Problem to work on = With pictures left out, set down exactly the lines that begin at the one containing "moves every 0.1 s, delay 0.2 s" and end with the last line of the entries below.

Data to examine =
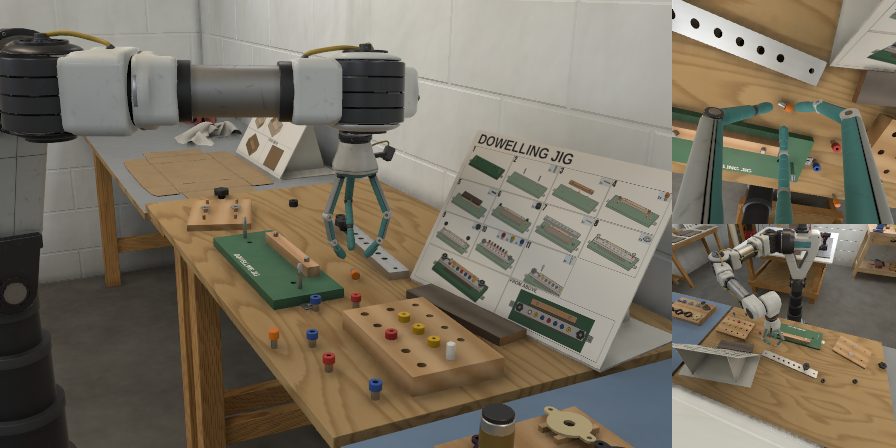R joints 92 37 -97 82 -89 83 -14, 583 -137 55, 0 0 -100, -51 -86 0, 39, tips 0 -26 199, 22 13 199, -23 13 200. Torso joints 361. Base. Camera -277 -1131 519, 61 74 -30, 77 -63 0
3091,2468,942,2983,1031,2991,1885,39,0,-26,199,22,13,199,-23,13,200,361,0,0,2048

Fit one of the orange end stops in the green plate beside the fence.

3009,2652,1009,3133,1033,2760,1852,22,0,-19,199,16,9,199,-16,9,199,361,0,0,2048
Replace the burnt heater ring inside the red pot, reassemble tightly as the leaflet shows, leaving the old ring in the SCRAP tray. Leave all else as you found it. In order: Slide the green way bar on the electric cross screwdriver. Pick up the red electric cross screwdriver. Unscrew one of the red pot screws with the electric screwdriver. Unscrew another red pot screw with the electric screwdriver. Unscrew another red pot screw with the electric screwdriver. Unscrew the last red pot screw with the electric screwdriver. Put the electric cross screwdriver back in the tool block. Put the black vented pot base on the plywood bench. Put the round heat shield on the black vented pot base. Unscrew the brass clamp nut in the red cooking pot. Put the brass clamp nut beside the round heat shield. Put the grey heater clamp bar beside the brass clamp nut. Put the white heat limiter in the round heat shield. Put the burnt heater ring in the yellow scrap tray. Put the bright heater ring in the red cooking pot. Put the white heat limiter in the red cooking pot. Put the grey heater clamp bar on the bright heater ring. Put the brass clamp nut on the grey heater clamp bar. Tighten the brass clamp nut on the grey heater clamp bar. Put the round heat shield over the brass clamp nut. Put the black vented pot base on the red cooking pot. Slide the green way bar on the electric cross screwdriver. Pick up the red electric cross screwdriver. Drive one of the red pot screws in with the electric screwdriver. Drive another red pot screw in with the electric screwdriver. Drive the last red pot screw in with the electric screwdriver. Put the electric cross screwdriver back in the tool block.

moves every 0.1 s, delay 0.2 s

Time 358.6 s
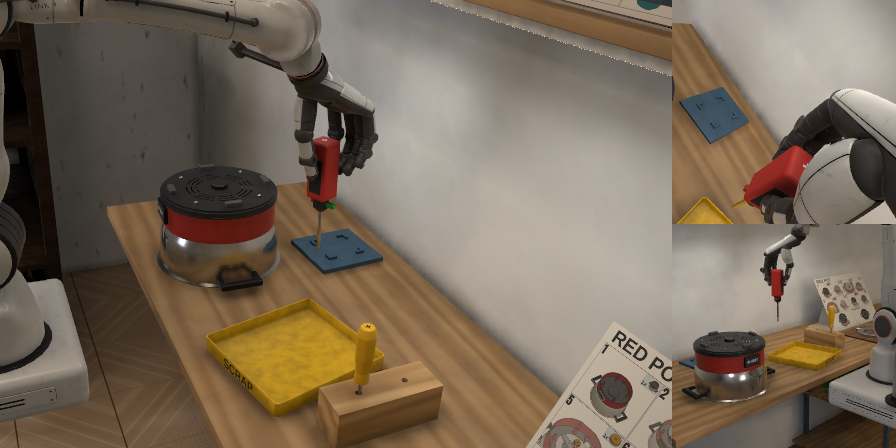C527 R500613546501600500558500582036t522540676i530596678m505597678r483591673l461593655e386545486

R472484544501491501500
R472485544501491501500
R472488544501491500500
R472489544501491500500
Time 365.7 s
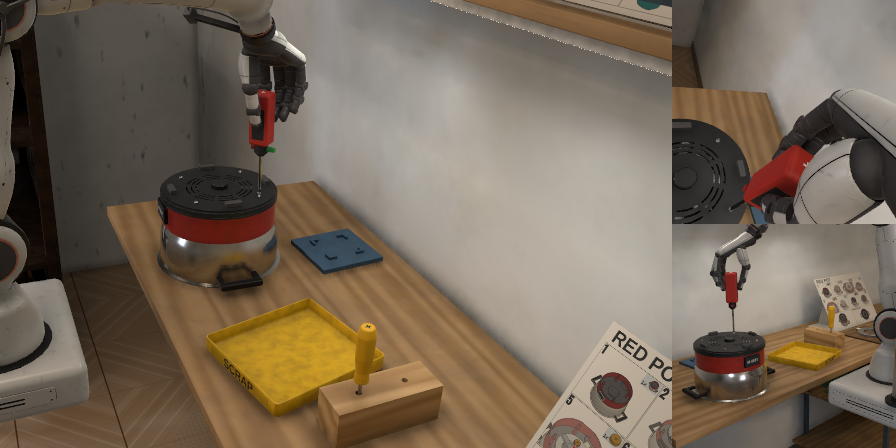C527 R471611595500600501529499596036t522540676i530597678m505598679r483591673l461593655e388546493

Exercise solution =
moves every 0.1 s, delay 0.2 s

Time 358.6 s
C527 R500613546501600500558500582036t522540676i530596678m505597678r483591673l461593655e386545486

R472484544501491501500
R472485544501491501500
R472488544501491500500
R472489544501491500500
Time 365.7 s
C527 R471611595500600501529499596036t522540676i530597678m505598679r483591673l461593655e388546493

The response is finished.